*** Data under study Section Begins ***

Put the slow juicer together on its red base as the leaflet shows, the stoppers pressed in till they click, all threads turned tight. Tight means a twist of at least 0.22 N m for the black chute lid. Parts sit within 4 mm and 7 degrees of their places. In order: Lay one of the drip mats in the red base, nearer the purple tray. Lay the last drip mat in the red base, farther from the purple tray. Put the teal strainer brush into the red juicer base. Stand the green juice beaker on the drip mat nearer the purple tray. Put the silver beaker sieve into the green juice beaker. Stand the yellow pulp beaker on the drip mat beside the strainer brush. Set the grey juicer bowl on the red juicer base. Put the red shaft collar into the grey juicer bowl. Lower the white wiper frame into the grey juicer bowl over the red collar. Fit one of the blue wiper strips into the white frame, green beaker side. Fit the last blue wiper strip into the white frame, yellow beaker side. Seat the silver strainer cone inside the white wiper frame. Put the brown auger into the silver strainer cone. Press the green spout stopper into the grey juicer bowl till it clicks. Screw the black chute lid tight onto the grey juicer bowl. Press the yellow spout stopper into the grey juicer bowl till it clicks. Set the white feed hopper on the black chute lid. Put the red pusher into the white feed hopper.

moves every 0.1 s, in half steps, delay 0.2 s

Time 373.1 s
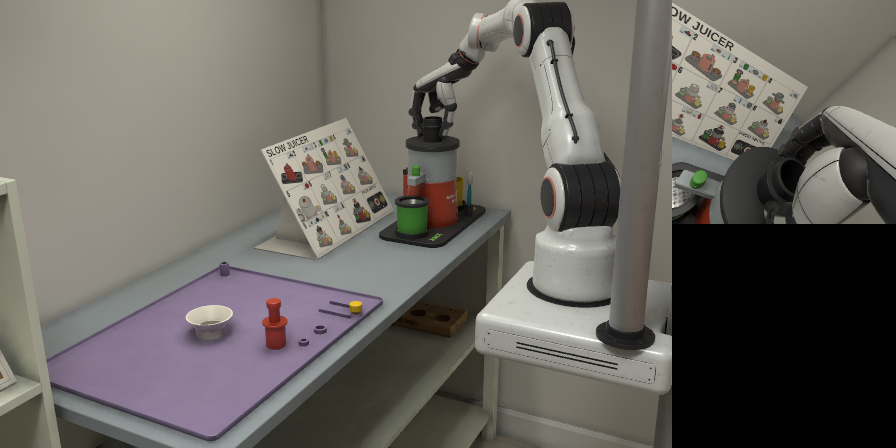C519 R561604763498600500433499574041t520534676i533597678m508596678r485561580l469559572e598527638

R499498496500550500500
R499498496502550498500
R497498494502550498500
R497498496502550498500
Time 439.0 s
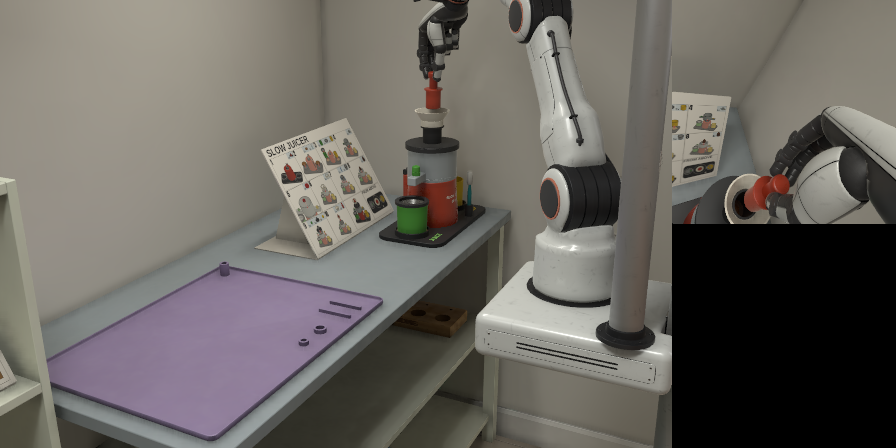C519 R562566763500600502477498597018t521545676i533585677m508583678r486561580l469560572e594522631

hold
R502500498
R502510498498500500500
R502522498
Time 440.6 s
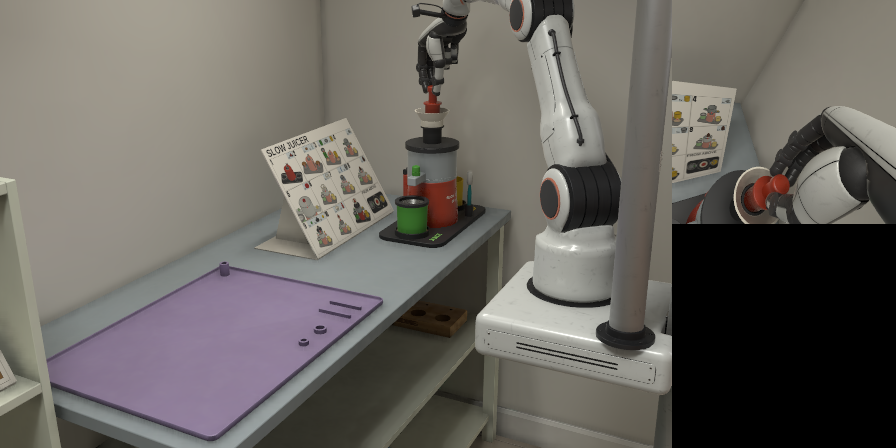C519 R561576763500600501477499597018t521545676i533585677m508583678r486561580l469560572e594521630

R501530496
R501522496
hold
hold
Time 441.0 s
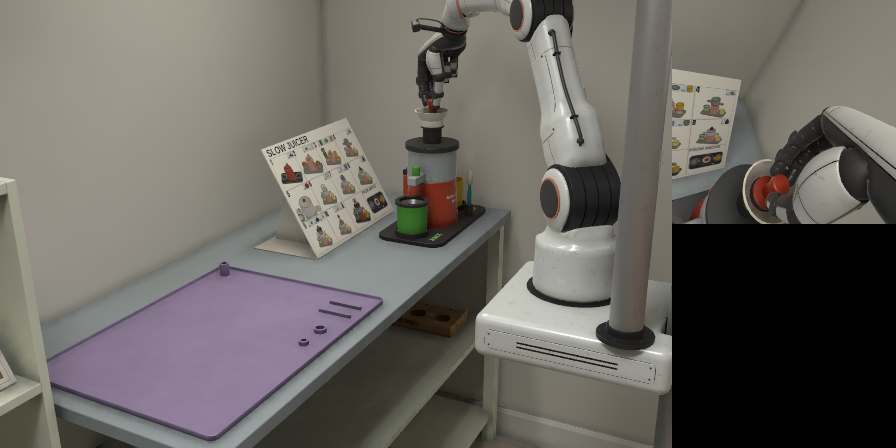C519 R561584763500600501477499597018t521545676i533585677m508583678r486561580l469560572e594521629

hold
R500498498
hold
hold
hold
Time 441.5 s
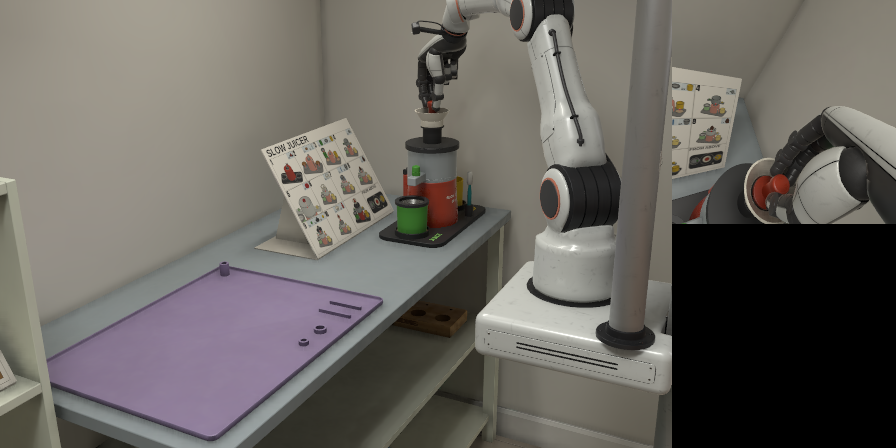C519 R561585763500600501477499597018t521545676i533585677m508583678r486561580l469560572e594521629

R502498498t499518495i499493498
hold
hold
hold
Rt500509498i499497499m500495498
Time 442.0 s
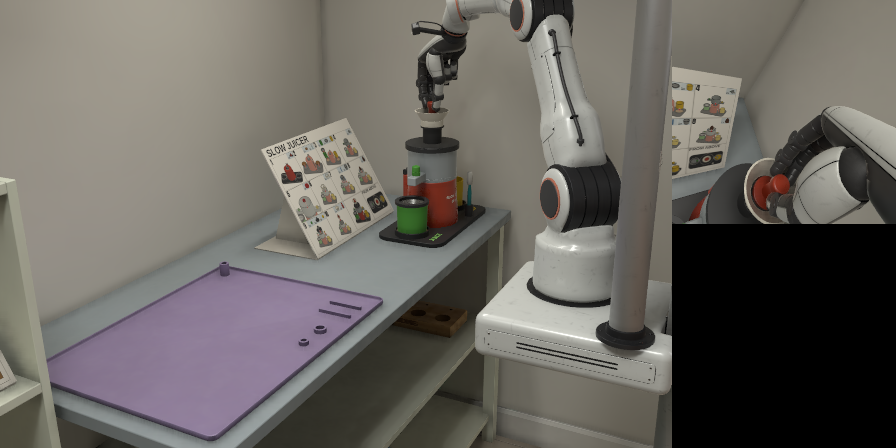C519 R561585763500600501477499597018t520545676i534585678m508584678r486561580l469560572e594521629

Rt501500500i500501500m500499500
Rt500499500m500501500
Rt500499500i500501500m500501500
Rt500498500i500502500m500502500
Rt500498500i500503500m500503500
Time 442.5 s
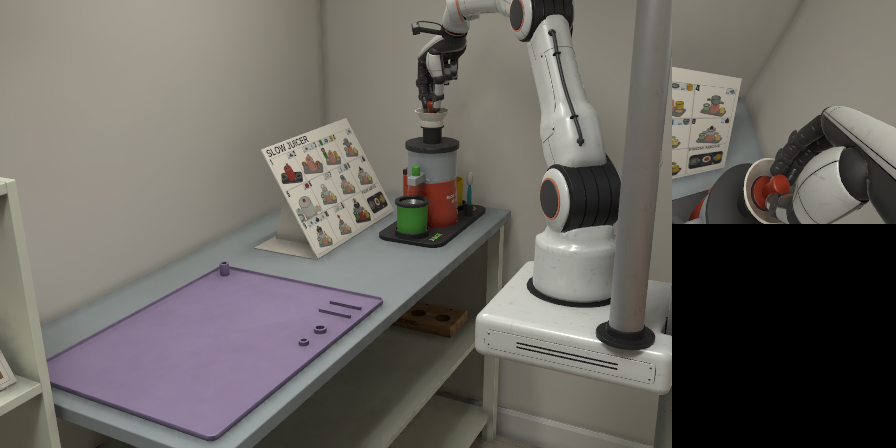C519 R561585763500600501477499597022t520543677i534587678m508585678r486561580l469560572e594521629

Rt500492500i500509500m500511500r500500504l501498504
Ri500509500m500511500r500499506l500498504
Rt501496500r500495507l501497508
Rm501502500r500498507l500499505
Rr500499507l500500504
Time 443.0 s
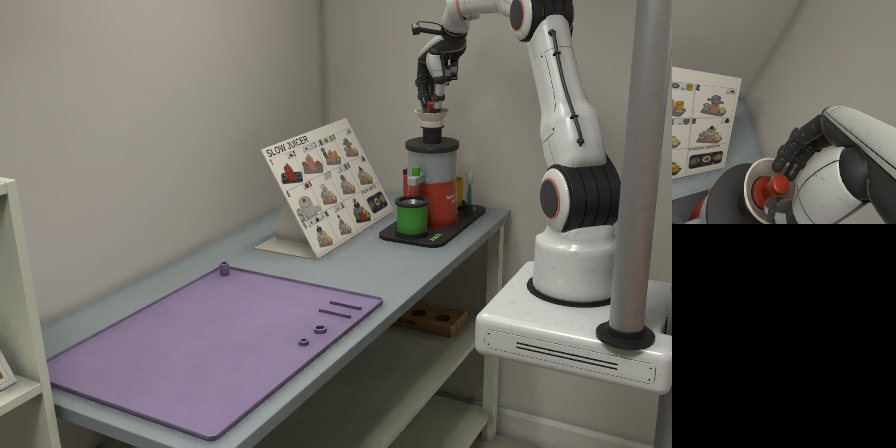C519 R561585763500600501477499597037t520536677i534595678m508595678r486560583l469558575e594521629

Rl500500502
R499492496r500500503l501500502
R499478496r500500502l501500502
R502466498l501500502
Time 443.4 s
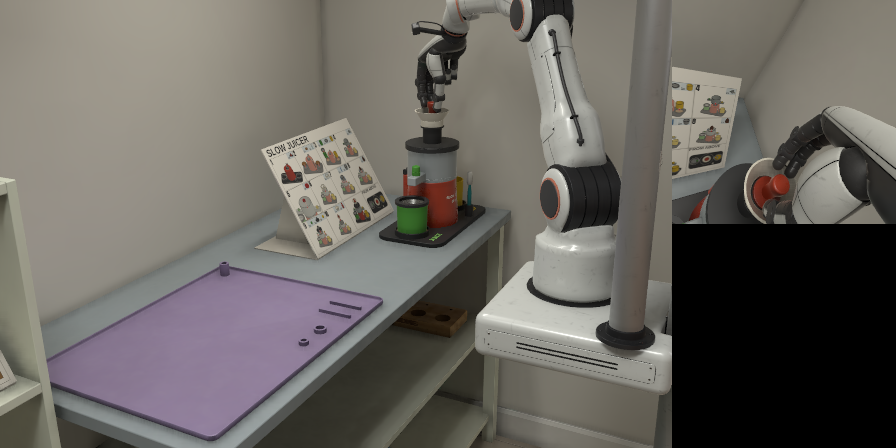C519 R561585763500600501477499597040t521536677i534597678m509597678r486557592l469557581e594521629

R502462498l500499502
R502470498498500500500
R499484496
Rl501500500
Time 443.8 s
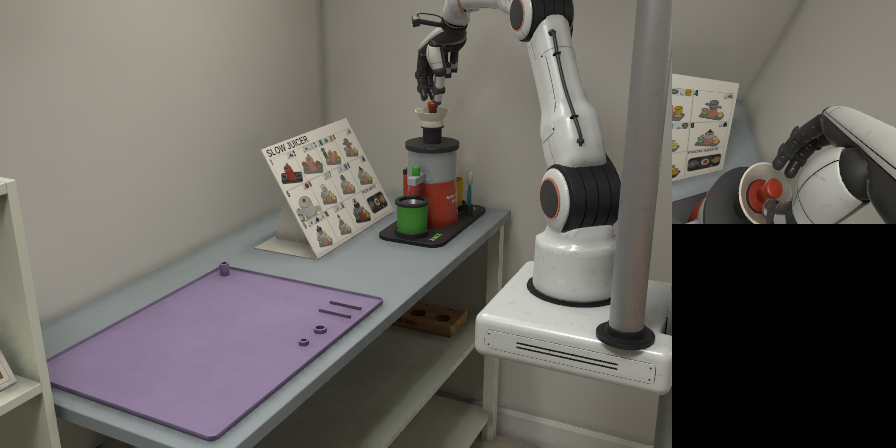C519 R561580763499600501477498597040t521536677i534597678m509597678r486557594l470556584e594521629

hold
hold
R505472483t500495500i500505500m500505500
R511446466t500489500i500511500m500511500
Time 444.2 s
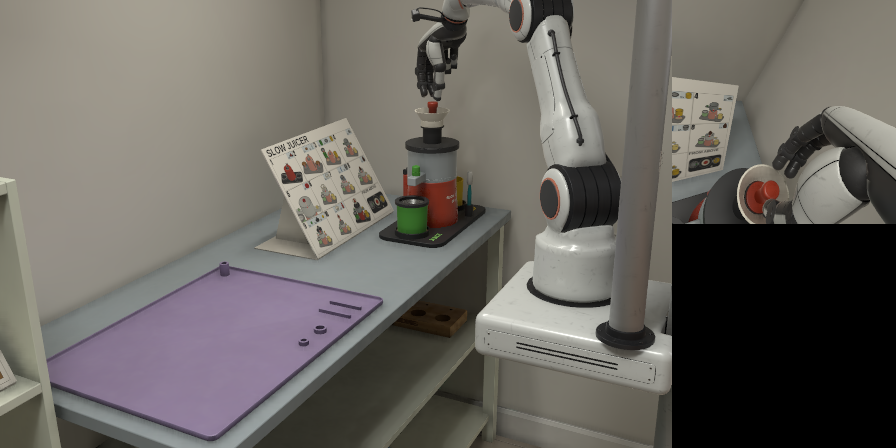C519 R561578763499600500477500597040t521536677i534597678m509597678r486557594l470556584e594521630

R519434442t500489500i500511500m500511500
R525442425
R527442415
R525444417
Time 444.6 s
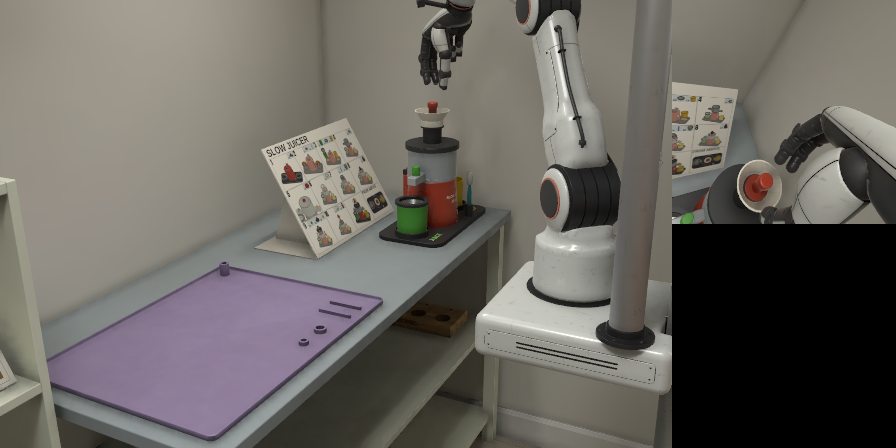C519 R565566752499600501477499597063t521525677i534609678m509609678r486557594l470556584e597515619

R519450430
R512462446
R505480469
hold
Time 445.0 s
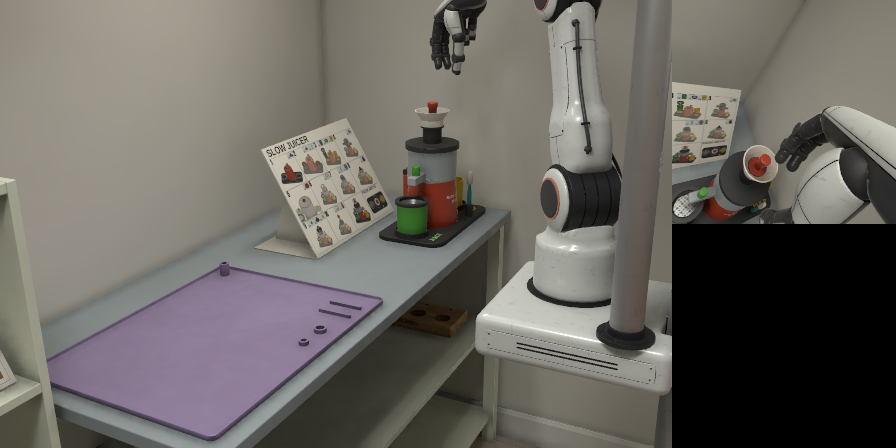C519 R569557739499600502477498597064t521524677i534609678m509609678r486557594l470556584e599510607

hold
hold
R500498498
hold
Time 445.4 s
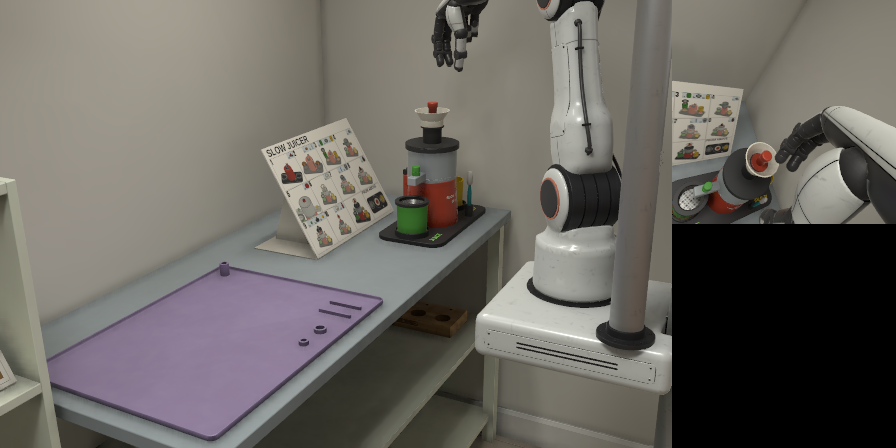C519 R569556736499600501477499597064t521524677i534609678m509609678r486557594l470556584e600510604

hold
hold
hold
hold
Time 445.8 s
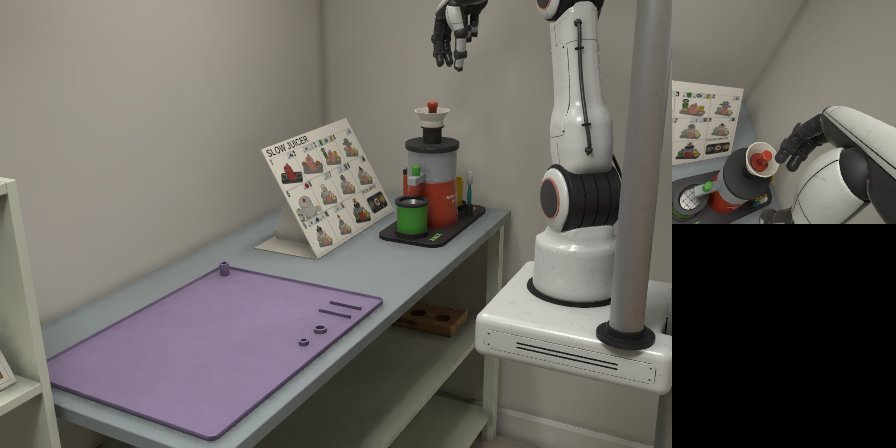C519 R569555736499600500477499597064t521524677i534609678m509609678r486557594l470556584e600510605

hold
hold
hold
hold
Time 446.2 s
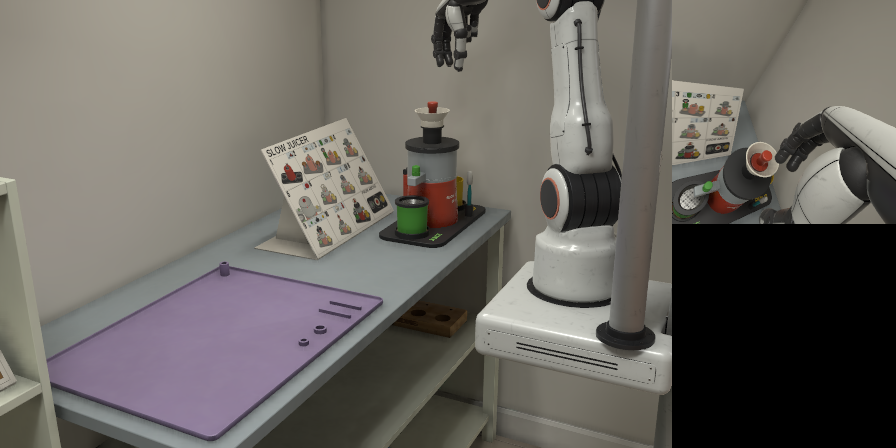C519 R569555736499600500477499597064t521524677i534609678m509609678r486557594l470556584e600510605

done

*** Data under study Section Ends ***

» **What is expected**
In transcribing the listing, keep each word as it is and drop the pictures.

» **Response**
Put the slow juicer together on its red base as the leaflet shows, the stoppers pressed in till they click, all threads turned tight. Tight means a twist of at least 0.22 N m for the black chute lid. Parts sit within 4 mm and 7 degrees of their places. In order: Lay one of the drip mats in the red base, nearer the purple tray. Lay the last drip mat in the red base, farther from the purple tray. Put the teal strainer brush into the red juicer base. Stand the green juice beaker on the drip mat nearer the purple tray. Put the silver beaker sieve into the green juice beaker. Stand the yellow pulp beaker on the drip mat beside the strainer brush. Set the grey juicer bowl on the red juicer base. Put the red shaft collar into the grey juicer bowl. Lower the white wiper frame into the grey juicer bowl over the red collar. Fit one of the blue wiper strips into the white frame, green beaker side. Fit the last blue wiper strip into the white frame, yellow beaker side. Seat the silver strainer cone inside the white wiper frame. Put the brown auger into the silver strainer cone. Press the green spout stopper into the grey juicer bowl till it clicks. Screw the black chute lid tight onto the grey juicer bowl. Press the yellow spout stopper into the grey juicer bowl till it clicks. Set the white feed hopper on the black chute lid. Put the red pusher into the white feed hopper.

moves every 0.1 s, in half steps, delay 0.2 s

Time 373.1 s
C519 R561604763498600500433499574041t520534676i533597678m508596678r485561580l469559572e598527638

R499498496500550500500
R499498496502550498500
R497498494502550498500
R497498496502550498500
Time 439.0 s
C519 R562566763500600502477498597018t521545676i533585677m508583678r486561580l469560572e594522631

hold
R502500498
R502510498498500500500
R502522498
Time 440.6 s
C519 R561576763500600501477499597018t521545676i533585677m508583678r486561580l469560572e594521630

R501530496
R501522496
hold
hold
Time 441.0 s
C519 R561584763500600501477499597018t521545676i533585677m508583678r486561580l469560572e594521629

hold
R500498498
hold
hold
hold
Time 441.5 s
C519 R561585763500600501477499597018t521545676i533585677m508583678r486561580l469560572e594521629

R502498498t499518495i499493498
hold
hold
hold
Rt500509498i499497499m500495498
Time 442.0 s
C519 R561585763500600501477499597018t520545676i534585678m508584678r486561580l469560572e594521629

Rt501500500i500501500m500499500
Rt500499500m500501500
Rt500499500i500501500m500501500
Rt500498500i500502500m500502500
Rt500498500i500503500m500503500
Time 442.5 s
C519 R561585763500600501477499597022t520543677i534587678m508585678r486561580l469560572e594521629

Rt500492500i500509500m500511500r500500504l501498504
Ri500509500m500511500r500499506l500498504
Rt501496500r500495507l501497508
Rm501502500r500498507l500499505
Rr500499507l500500504
Time 443.0 s
C519 R561585763500600501477499597037t520536677i534595678m508595678r486560583l469558575e594521629

Rl500500502
R499492496r500500503l501500502
R499478496r500500502l501500502
R502466498l501500502
Time 443.4 s
C519 R561585763500600501477499597040t521536677i534597678m509597678r486557592l469557581e594521629

R502462498l500499502
R502470498498500500500
R499484496
Rl501500500
Time 443.8 s
C519 R561580763499600501477498597040t521536677i534597678m509597678r486557594l470556584e594521629

hold
hold
R505472483t500495500i500505500m500505500
R511446466t500489500i500511500m500511500
Time 444.2 s
C519 R561578763499600500477500597040t521536677i534597678m509597678r486557594l470556584e594521630

R519434442t500489500i500511500m500511500
R525442425
R527442415
R525444417
Time 444.6 s
C519 R565566752499600501477499597063t521525677i534609678m509609678r486557594l470556584e597515619

R519450430
R512462446
R505480469
hold
Time 445.0 s
C519 R569557739499600502477498597064t521524677i534609678m509609678r486557594l470556584e599510607

hold
hold
R500498498
hold
Time 445.4 s
C519 R569556736499600501477499597064t521524677i534609678m509609678r486557594l470556584e600510604

hold
hold
hold
hold
Time 445.8 s
C519 R569555736499600500477499597064t521524677i534609678m509609678r486557594l470556584e600510605

hold
hold
hold
hold
Time 446.2 s
C519 R569555736499600500477499597064t521524677i534609678m509609678r486557594l470556584e600510605

done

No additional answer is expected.